Yuki no pudo moverse.
Era como estar ante una pintura viva, un ser que no pertenecía ni a este mundo ni al otro. Algo dentro de él se rompió y se recompuso al mismo tiempo.
—¿Qué quieres de mí?
Rei dio un paso hacia él. Yuki, como hipnotizado, no retrocedió.
—No estás aquí por casualidad. La casa te eligió. Como eligió a los otros.
—¿Otros?
Rei bajó la mirada. Por un instante, pareció… triste.
—Todos los que vinieron antes que tú. Pero ninguno pudo quedarse. Ninguno… fue suficiente.
—¿Para qué?
Rei se acercó más. Ahora estaba a un metro. Yuki podía ver detalles imposibles: una cicatriz leve en su cuello, como de un cuchillo antiguo, y un anillo de plata gastada en su mano izquierda.

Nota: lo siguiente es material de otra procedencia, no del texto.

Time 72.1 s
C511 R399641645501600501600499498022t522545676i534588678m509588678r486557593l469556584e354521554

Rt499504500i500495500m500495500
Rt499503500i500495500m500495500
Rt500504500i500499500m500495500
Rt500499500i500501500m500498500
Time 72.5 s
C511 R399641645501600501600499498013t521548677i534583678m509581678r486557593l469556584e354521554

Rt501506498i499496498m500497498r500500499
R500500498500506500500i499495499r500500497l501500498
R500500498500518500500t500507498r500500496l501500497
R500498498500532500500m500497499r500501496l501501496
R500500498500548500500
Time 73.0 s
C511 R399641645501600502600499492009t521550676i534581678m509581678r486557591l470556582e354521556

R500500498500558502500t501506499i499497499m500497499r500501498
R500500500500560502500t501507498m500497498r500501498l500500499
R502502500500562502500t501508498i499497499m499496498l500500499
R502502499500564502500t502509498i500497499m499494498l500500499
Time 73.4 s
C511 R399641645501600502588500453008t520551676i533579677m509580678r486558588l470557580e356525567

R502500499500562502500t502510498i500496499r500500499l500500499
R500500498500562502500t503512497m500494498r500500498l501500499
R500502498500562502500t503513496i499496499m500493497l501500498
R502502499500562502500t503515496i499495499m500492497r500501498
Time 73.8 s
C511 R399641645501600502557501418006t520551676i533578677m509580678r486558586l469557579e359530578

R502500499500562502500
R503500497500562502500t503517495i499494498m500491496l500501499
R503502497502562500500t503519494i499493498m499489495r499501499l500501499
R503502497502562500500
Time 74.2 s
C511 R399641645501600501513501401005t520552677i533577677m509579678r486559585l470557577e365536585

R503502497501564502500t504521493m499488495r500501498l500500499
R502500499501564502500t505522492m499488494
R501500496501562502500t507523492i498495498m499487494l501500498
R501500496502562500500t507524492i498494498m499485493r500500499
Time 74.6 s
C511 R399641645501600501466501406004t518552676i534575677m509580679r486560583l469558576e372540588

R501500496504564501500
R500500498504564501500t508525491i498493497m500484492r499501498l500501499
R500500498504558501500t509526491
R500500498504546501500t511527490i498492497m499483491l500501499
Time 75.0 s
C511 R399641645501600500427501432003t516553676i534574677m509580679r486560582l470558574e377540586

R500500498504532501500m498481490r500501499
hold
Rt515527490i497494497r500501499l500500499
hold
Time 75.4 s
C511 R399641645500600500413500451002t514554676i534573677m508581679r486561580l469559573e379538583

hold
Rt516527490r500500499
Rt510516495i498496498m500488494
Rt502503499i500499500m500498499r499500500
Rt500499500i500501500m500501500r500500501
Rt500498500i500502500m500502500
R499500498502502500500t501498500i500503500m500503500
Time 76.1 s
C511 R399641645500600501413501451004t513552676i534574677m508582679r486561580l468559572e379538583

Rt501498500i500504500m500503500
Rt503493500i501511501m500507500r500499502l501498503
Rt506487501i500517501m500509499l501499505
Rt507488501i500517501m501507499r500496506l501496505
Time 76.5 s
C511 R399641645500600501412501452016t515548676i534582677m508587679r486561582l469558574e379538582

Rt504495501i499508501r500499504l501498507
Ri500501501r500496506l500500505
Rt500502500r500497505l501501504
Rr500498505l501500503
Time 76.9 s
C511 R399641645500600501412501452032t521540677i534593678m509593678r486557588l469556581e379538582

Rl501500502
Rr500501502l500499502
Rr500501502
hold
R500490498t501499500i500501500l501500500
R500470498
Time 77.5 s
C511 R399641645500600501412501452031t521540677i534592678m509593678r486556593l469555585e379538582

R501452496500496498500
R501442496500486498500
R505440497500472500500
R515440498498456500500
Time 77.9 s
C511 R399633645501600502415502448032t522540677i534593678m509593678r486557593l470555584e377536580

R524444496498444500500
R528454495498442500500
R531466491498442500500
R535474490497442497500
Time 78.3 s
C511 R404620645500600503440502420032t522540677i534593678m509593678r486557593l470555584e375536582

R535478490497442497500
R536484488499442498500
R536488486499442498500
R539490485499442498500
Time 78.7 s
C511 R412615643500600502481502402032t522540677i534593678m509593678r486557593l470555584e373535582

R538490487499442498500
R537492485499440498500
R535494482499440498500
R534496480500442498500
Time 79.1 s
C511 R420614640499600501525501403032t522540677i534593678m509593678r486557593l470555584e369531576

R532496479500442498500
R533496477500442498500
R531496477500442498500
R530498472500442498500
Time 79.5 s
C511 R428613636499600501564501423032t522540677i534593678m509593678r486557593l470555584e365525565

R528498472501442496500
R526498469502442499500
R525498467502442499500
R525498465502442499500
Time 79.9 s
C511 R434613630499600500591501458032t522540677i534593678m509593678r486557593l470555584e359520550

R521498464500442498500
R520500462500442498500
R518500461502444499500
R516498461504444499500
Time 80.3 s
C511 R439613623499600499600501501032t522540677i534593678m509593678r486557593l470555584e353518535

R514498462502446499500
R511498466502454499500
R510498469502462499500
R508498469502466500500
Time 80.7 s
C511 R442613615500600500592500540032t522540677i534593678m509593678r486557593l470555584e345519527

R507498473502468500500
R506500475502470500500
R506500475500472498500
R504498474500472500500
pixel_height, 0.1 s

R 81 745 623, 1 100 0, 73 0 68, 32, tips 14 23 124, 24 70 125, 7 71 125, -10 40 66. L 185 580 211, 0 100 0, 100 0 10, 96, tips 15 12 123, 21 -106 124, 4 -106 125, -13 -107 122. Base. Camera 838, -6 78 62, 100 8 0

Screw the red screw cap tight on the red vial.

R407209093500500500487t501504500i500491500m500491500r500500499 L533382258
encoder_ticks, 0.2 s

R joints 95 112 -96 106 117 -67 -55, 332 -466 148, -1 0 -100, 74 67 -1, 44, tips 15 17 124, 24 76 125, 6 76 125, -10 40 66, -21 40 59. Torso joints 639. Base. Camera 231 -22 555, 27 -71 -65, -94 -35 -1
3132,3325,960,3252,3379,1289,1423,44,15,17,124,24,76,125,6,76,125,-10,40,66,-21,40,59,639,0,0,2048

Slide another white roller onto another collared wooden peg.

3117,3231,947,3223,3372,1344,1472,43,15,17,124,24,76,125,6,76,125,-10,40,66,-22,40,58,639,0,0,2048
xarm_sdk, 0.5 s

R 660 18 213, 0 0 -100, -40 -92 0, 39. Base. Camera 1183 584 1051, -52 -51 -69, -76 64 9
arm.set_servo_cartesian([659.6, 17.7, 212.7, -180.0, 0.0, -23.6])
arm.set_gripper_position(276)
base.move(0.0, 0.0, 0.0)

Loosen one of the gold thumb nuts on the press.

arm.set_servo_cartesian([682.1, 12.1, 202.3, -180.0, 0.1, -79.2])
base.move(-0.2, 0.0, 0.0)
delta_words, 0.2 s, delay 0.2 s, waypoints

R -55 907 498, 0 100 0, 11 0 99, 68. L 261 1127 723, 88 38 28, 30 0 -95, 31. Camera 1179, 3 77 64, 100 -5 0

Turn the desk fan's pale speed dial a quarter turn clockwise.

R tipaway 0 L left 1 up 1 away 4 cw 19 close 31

—Para que yo recuerde quién soy.
Silencio.
Yuki sintió que si hablaba, rompería algo. Una tensión invisible. Una línea que aún no debía cruzar.
Rei levantó una mano. No lo tocó. Solo la dejó flotando cerca del rostro de Yuki.
—Tú… me viste. Eso significa que aún tienes algo dentro que no ha sido tomado. Algo que la casa quiere.
—¿Mi alma?
Rei sonrió, por primera vez.
—No. Tu voluntad. Lo único que no puedo arrebatarte
Yuki dio un paso atrás.
—¿Quieres arrebatarme?
—No lo deseo. Pero… la casa lo necesita. Y yo… soy parte de ella.
Un viento helado barrió el sótano, apagando las velas. Yuki cayó de rodillas, temblando. La oscuridad lo rodeó por completo.
Y en esa negrura, sintió manos que no eran suyas. Una presencia que se aferraba a su espalda, al cuello, al pecho.
Y entonces escuchó la voz de Rei por última vez esa noche, justo antes de desmayarse.
—No luches. No aún. Necesito que veas todo antes de odiarme.
Yuki se despertó en su cama. Su verdadera cama.
La puerta estaba cerrada. La linterna apagada. El libro sobre su pecho.
Como si nada hubiera ocurrido.
Pero en el espejo, junto a su reflejo, estaba Rei. Sonriendo.